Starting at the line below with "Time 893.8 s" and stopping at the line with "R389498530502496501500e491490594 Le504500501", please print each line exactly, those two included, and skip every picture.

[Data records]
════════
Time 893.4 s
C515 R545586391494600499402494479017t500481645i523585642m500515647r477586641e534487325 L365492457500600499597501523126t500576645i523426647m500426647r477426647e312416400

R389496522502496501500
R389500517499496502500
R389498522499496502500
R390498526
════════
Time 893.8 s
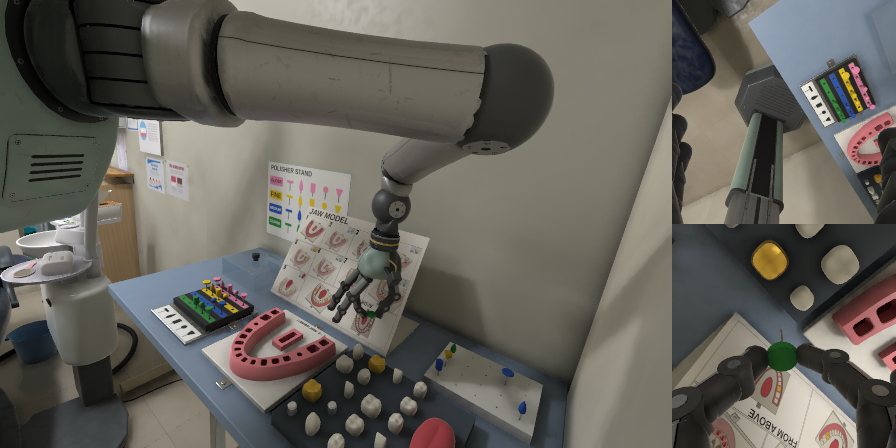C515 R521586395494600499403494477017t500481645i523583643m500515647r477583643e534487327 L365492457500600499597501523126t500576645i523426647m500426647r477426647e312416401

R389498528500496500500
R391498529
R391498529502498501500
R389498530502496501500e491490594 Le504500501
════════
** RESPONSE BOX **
Time 893.8 s
C515 R521586395494600499403494477017t500481645i523583643m500515647r477583643e534487327 L365492457500600499597501523126t500576645i523426647m500426647r477426647e312416401

R389498528500496500500
R391498529
R391498529502498501500
R389498530502496501500e491490594 Le504500501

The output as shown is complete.